下面的示例小工具代码每小时检查一次该页面并报告页面浏览的总数。
<html>
<head>
<script type="text/javascript" src="jquery.min.js"></script>
<style>
body {
height: 120px;
width: 130px;
background-color: white;
};
</style>
</head>
<body>
Question Viewed:
<div id="data"></div>
<script type="text/javascript">
var url = "http://stackoverflow.com/questions/1936495/website-scraping-using-jquery-and-ajax"
updateGadget();
inervalID = setInterval("updateGadget();", 60 * 1000);
function updateGadget(){
$(document).ready(function(){
$("#data").load(url + " .label-value:contains('times')");
});
}
</script>
</body>
</html>
回答by Pascal MARTIN
You cannot do Ajax request to another domain-name than the one your website is on, because of the Same Origin Policy; which means you will not be quite able to do what you want... At least directly.

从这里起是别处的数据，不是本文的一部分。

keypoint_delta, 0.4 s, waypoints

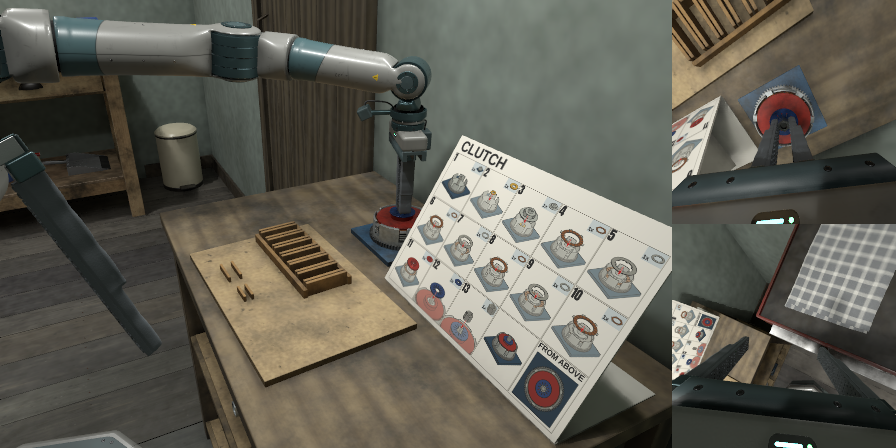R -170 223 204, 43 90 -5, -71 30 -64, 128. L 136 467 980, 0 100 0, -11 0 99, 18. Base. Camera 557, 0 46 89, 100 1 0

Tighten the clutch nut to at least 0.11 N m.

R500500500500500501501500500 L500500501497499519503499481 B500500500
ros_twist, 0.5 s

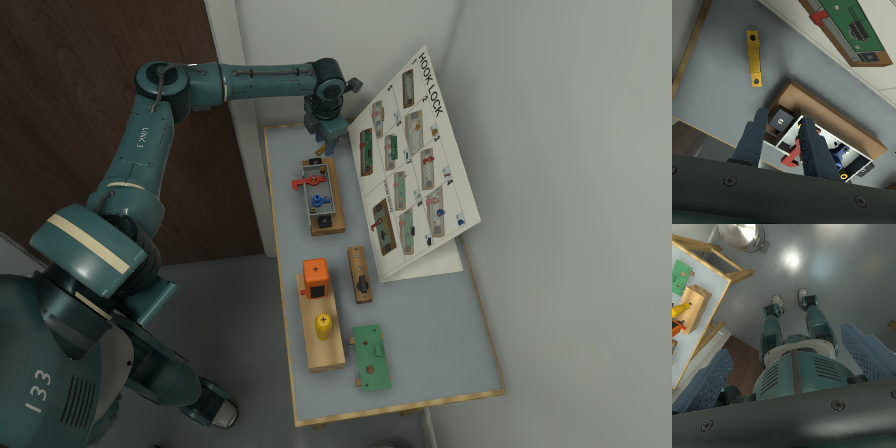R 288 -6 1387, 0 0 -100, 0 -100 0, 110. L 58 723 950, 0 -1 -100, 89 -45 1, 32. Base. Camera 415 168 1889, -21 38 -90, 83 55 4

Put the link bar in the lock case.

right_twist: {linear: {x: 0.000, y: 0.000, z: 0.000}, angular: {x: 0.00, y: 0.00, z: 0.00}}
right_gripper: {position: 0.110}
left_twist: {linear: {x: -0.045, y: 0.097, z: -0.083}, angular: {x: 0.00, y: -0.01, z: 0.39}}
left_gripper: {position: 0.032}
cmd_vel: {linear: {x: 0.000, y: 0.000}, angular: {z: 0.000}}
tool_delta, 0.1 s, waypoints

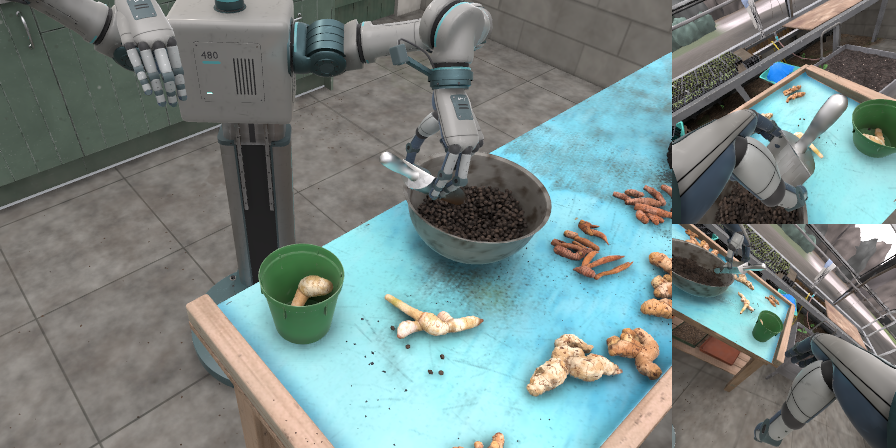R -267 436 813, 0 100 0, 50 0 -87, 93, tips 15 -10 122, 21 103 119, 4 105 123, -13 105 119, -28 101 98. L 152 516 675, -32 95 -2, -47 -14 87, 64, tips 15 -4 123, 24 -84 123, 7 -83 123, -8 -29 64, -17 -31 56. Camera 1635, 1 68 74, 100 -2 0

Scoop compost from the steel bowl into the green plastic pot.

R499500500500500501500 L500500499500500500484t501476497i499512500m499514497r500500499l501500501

由于同源策略,您不能对网站所在域名以外的其他域名进行 Ajax 请求;这意味着你将无法做你想做的事......至少直接。
A solution would be to :
一个解决方案是:
- have some kind of "proxy" on your own server,
- send your Ajax request to that proxy,
- which, in turn, will fetch the page on the other domain name ; and return it to your JS code as response to the Ajax request.
- 在你自己的服务器上有某种“代理”,
- 将您的 Ajax 请求发送到该代理,
- 反过来,它将获取另一个域名上的页面;并将其作为对 Ajax 请求的响应返回给您的 JS 代码。

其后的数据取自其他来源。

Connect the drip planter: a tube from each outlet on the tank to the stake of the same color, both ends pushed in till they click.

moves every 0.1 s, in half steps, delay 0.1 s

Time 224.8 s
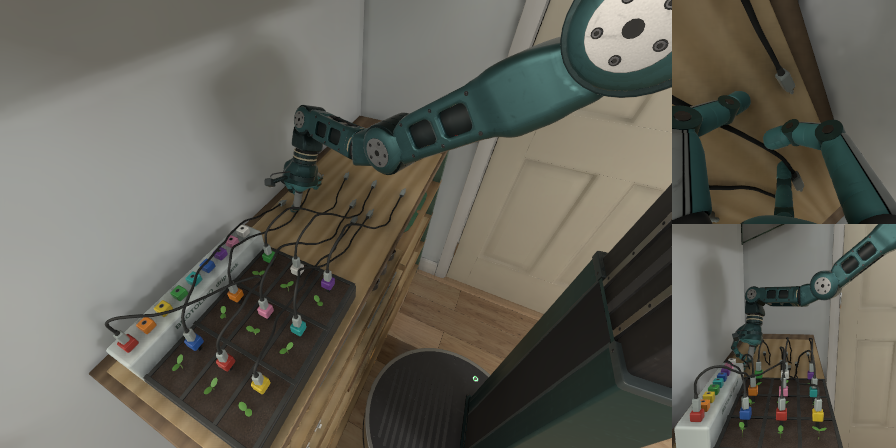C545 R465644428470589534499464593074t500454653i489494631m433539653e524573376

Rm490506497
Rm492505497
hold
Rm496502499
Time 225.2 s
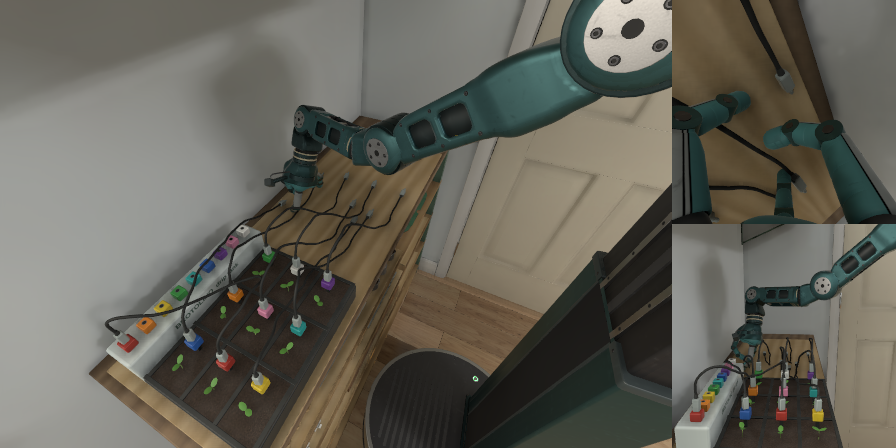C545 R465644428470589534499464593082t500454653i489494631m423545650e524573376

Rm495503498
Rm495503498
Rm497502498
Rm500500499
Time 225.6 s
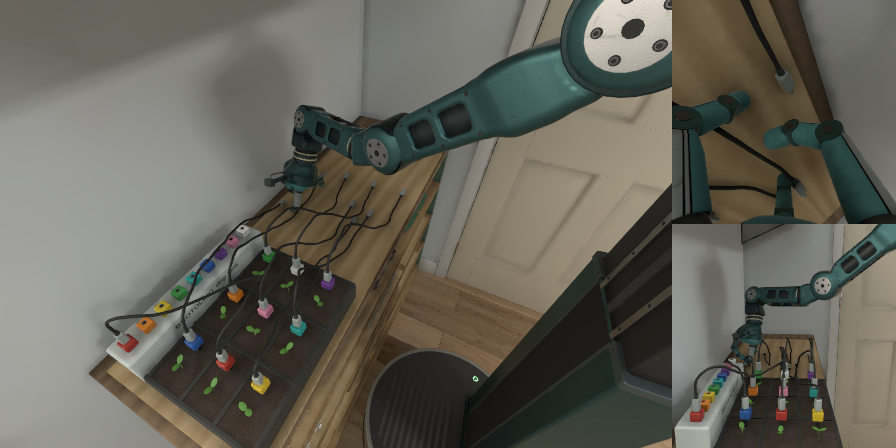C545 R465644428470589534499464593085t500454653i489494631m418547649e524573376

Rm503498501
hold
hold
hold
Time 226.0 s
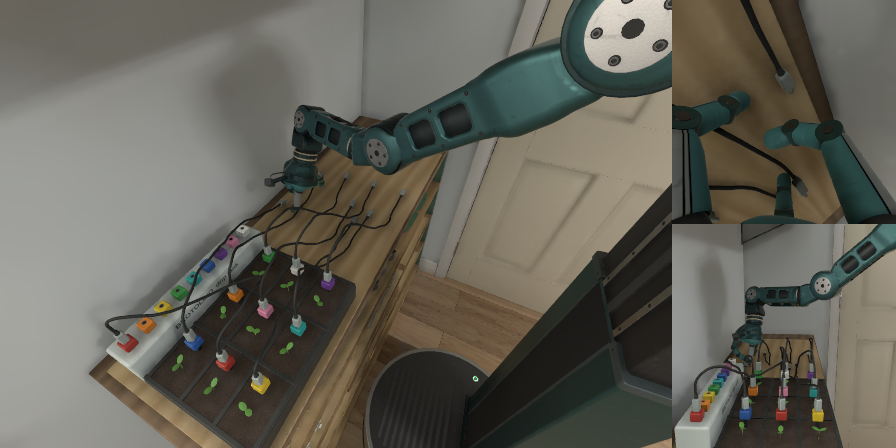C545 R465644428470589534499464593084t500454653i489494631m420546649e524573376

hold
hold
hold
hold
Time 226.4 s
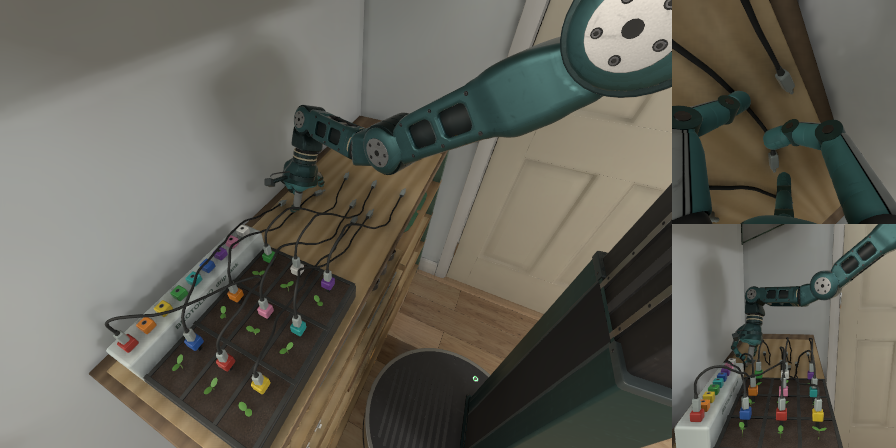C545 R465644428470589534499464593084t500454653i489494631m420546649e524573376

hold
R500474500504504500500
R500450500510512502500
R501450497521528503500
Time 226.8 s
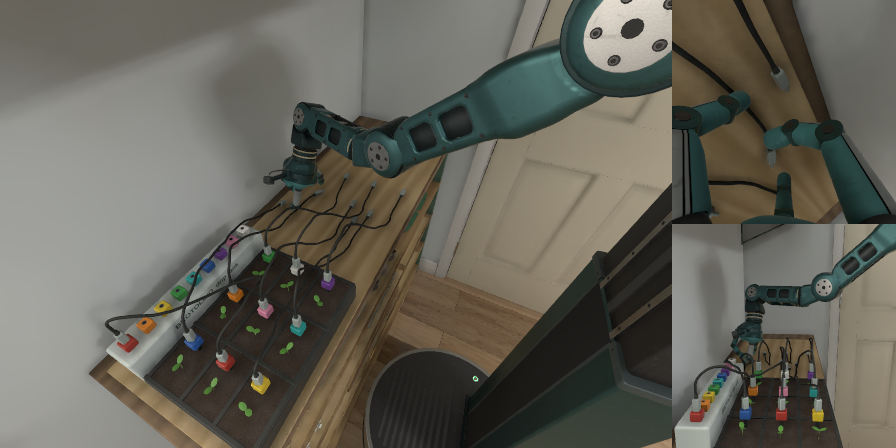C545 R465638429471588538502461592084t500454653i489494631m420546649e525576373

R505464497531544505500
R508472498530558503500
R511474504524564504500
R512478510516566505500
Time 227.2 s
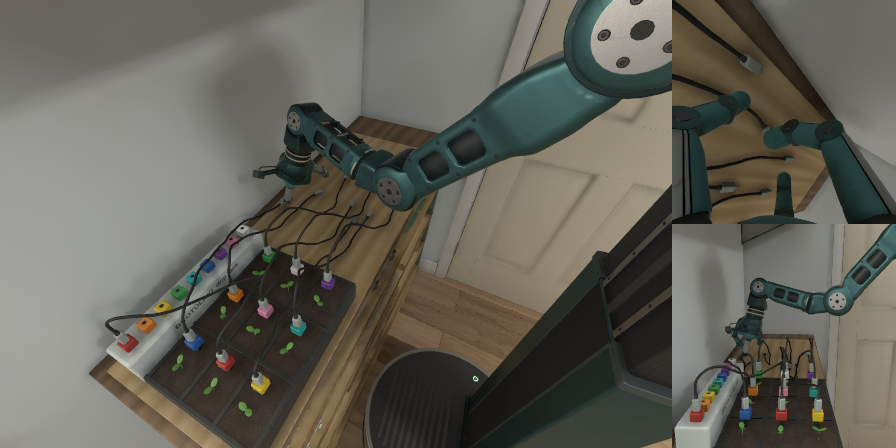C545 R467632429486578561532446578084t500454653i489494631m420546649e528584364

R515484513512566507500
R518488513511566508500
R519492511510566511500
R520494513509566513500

This can be done in a couple of lines with almost any language (like PHP, using curl, for instance)... Or you might be able to use some functionnality of your webserver (see mod_proxyand mod_proxy_http, for instance, for Apache)

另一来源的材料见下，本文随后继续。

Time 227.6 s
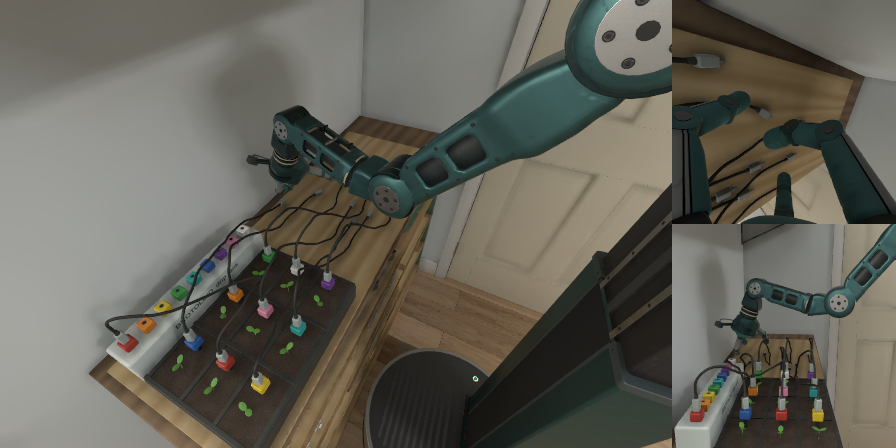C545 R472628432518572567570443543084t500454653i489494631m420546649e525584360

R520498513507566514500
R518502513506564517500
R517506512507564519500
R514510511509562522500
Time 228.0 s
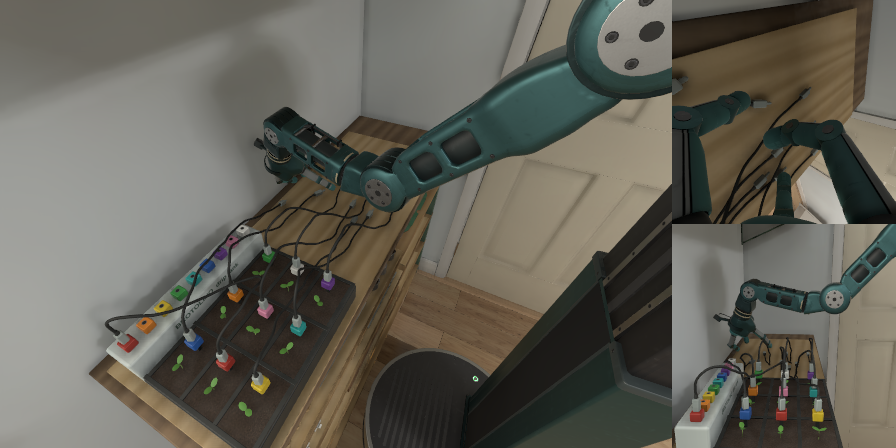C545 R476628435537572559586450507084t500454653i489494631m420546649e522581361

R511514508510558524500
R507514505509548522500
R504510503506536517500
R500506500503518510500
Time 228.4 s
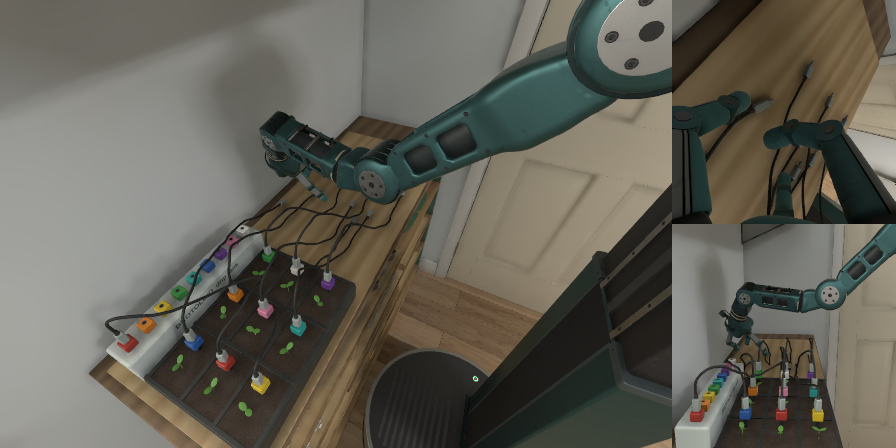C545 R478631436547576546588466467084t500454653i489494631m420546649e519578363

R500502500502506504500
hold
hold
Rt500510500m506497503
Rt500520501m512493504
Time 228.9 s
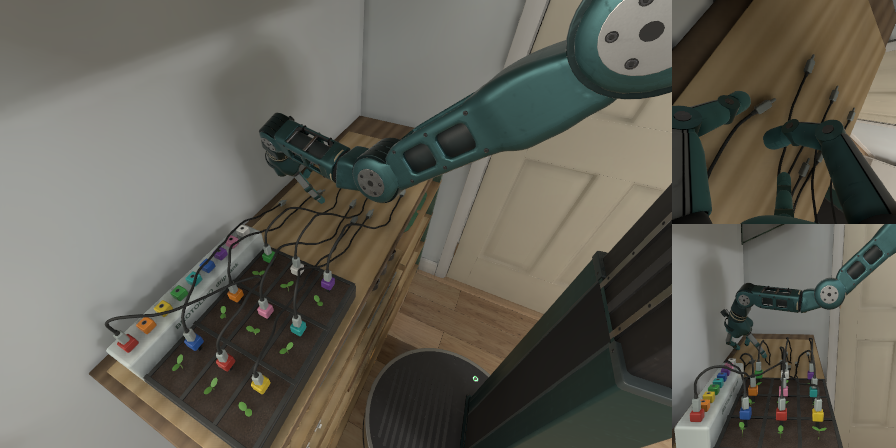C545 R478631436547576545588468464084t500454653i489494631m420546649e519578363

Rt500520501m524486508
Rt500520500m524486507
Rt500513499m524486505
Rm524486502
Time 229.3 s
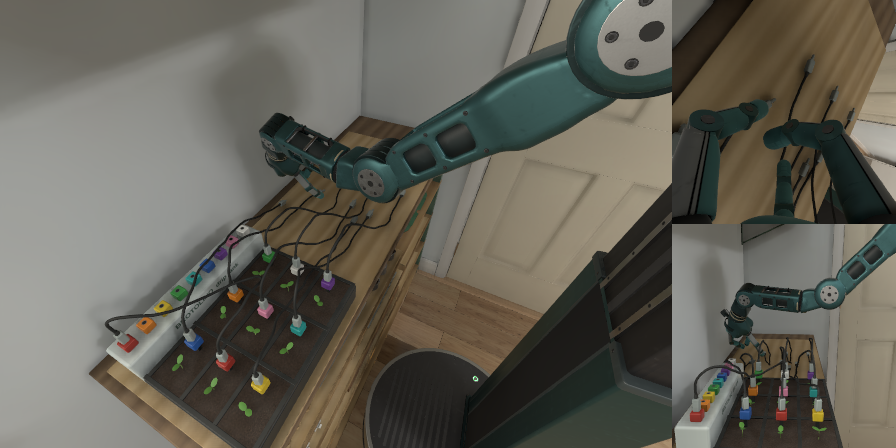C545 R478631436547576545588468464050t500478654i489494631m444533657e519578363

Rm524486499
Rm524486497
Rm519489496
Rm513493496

这可以用几乎任何语言(例如 PHP,例如使用 curl)在几行中完成......或者您可以使用您的网络服务器的某些功能(参见mod_proxy和mod_proxy_http,例如,对于 Apache)
回答by foxybagga
Its not that difficult.
它不是那么困难。
$(document).ready(function() {
baseUrl = "http://www.somedomain.com/";
$.ajax({
url: baseUrl,
type: "get",
dataType: "",
success: function(data) {
//do something with data
}
});
});
I think this can give you a good clue - http://jsfiddle.net/skelly/m4QCt/
我认为这可以给你一个很好的线索 - http://jsfiddle.net/skelly/m4QCt/
回答by knoopx
http://www.nathanm.com/ajax-bypassing-xmlhttprequest-cross-domain-restriction/
http://www.nathanm.com/ajax-bypassing-xmlhttprequest-cross-domain-restriction/
The only problem is that due to security in both Internet Explorer and in FireFox, the XMLHTTPRequest object is not allowed to make cross-domain, cross-protocol, or cross-port requests.
唯一的问题是,由于 Internet Explorer 和 FireFox 中的安全性,不允许 XMLHTTPRequest 对象进行跨域、跨协议或跨端口请求。
回答by Annie
Instead of curl, you could use a tool like Seleniumwhich will automate loading the page in the browser. You can run JavaScript with it.
您可以使用Selenium 之类的工具代替 curl,它会自动在浏览器中加载页面。你可以用它运行 JavaScript。